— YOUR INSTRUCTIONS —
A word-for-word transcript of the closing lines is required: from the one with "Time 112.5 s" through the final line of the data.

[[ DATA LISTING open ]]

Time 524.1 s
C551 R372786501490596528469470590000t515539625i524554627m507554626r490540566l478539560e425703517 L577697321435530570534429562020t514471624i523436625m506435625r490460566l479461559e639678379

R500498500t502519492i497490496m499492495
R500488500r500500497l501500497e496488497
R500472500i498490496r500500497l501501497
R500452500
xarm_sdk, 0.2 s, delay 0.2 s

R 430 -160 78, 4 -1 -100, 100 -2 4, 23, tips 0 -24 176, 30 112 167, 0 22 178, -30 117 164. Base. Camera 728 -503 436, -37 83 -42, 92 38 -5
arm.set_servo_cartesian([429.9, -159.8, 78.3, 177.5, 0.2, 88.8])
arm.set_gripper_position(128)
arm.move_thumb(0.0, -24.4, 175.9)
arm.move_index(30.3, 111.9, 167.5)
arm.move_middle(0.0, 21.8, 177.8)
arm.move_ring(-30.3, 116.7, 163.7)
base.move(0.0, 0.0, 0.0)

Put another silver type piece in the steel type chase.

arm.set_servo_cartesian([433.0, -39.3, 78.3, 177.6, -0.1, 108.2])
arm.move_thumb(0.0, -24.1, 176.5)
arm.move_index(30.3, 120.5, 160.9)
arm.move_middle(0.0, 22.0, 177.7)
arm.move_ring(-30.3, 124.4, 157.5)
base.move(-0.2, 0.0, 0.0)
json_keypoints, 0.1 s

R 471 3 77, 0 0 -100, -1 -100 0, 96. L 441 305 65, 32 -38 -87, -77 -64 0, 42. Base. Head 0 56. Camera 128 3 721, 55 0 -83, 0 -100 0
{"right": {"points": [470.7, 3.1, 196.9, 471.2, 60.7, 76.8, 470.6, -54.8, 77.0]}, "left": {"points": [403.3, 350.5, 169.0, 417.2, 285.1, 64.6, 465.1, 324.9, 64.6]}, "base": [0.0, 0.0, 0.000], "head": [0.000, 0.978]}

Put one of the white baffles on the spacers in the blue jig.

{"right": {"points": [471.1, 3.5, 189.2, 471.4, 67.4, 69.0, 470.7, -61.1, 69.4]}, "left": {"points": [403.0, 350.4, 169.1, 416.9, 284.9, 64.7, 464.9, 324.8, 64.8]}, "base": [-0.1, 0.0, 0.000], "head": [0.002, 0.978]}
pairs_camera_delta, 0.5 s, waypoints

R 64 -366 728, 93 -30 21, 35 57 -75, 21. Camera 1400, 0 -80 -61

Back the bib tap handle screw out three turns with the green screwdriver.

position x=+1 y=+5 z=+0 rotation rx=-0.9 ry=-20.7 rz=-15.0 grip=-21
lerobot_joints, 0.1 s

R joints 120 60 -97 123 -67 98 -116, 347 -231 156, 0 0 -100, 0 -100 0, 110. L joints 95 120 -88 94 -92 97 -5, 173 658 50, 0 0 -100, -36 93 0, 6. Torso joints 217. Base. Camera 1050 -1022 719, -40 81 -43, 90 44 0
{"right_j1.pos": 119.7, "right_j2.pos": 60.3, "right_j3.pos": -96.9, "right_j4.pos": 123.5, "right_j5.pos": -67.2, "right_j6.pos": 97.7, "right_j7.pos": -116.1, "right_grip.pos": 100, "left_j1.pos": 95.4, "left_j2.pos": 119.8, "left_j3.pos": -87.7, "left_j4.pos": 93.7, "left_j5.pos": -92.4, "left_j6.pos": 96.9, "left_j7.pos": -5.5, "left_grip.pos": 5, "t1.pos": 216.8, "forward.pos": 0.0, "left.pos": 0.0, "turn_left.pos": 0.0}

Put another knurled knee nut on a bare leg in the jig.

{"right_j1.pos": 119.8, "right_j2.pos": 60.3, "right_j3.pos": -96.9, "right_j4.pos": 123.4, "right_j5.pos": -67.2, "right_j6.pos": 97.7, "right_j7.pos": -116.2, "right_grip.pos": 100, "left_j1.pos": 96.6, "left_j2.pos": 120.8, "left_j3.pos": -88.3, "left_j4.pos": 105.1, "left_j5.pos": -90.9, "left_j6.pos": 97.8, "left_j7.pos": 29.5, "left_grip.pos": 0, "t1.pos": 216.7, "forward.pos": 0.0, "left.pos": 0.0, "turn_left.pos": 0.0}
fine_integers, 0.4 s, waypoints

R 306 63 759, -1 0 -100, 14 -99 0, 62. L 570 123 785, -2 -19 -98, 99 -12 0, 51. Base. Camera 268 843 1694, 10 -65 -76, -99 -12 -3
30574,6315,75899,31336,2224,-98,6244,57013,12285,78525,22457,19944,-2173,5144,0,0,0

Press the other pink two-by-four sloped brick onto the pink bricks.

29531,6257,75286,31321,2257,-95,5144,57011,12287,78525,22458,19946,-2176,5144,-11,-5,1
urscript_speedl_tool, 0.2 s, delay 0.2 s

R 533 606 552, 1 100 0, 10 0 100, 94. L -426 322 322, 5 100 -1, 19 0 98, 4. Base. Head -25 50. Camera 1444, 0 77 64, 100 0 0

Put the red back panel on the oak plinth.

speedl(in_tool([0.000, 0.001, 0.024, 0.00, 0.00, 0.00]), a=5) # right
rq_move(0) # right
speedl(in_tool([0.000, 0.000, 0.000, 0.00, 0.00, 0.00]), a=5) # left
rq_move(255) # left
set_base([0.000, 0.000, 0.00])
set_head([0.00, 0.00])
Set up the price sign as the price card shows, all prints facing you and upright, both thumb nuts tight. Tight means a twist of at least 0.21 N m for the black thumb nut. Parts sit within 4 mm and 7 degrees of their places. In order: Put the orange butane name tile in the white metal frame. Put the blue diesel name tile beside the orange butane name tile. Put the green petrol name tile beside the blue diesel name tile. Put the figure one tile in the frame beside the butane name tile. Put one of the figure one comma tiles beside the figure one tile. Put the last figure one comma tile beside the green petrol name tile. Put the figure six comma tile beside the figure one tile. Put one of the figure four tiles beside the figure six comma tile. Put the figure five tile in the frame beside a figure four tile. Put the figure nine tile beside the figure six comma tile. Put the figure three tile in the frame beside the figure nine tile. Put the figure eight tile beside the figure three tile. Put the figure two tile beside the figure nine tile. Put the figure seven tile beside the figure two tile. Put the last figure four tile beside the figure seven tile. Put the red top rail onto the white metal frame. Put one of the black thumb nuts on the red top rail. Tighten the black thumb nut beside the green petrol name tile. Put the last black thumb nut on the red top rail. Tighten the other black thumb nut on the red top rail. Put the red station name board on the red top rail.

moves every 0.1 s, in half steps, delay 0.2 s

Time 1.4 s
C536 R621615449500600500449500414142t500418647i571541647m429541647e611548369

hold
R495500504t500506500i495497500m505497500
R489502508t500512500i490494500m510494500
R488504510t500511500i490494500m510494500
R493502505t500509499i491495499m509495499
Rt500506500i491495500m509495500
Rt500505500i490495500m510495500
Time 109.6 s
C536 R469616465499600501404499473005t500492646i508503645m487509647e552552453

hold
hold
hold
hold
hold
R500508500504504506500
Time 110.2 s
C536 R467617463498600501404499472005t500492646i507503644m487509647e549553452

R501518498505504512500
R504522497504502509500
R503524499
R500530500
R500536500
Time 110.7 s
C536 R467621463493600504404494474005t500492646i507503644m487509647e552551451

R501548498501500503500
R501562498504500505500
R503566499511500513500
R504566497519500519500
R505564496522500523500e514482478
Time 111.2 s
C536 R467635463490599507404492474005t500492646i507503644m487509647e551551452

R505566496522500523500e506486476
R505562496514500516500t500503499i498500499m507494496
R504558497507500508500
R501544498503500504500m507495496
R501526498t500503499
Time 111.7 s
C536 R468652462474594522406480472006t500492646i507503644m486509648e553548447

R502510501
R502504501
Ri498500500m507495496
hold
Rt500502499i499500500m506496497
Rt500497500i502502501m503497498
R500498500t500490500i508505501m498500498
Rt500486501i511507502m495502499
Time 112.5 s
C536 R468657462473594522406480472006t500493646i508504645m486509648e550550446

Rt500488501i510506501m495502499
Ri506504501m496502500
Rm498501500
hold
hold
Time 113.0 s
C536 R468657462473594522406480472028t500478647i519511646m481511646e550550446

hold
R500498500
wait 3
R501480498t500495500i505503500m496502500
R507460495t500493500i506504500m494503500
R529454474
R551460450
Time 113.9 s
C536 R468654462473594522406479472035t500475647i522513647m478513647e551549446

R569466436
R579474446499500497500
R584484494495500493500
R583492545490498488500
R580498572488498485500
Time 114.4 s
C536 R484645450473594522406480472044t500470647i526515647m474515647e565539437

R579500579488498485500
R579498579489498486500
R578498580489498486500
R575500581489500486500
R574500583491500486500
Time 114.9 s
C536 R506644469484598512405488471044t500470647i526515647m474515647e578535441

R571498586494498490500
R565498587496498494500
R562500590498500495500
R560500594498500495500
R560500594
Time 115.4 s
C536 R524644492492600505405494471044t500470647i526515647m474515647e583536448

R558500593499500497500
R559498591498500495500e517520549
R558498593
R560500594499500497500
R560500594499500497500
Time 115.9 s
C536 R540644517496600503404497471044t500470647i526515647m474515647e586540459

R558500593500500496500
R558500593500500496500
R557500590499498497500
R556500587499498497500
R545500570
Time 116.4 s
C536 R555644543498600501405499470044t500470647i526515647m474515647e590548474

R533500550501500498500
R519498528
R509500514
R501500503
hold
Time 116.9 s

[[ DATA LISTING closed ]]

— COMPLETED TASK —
Time 112.5 s
C536 R468657462473594522406480472006t500493646i508504645m486509648e550550446

Rt500488501i510506501m495502499
Ri506504501m496502500
Rm498501500
hold
hold
Time 113.0 s
C536 R468657462473594522406480472028t500478647i519511646m481511646e550550446

hold
R500498500
wait 3
R501480498t500495500i505503500m496502500
R507460495t500493500i506504500m494503500
R529454474
R551460450
Time 113.9 s
C536 R468654462473594522406479472035t500475647i522513647m478513647e551549446

R569466436
R579474446499500497500
R584484494495500493500
R583492545490498488500
R580498572488498485500
Time 114.4 s
C536 R484645450473594522406480472044t500470647i526515647m474515647e565539437

R579500579488498485500
R579498579489498486500
R578498580489498486500
R575500581489500486500
R574500583491500486500
Time 114.9 s
C536 R506644469484598512405488471044t500470647i526515647m474515647e578535441

R571498586494498490500
R565498587496498494500
R562500590498500495500
R560500594498500495500
R560500594
Time 115.4 s
C536 R524644492492600505405494471044t500470647i526515647m474515647e583536448

R558500593499500497500
R559498591498500495500e517520549
R558498593
R560500594499500497500
R560500594499500497500
Time 115.9 s
C536 R540644517496600503404497471044t500470647i526515647m474515647e586540459

R558500593500500496500
R558500593500500496500
R557500590499498497500
R556500587499498497500
R545500570
Time 116.4 s
C536 R555644543498600501405499470044t500470647i526515647m474515647e590548474

R533500550501500498500
R519498528
R509500514
R501500503
hold
Time 116.9 s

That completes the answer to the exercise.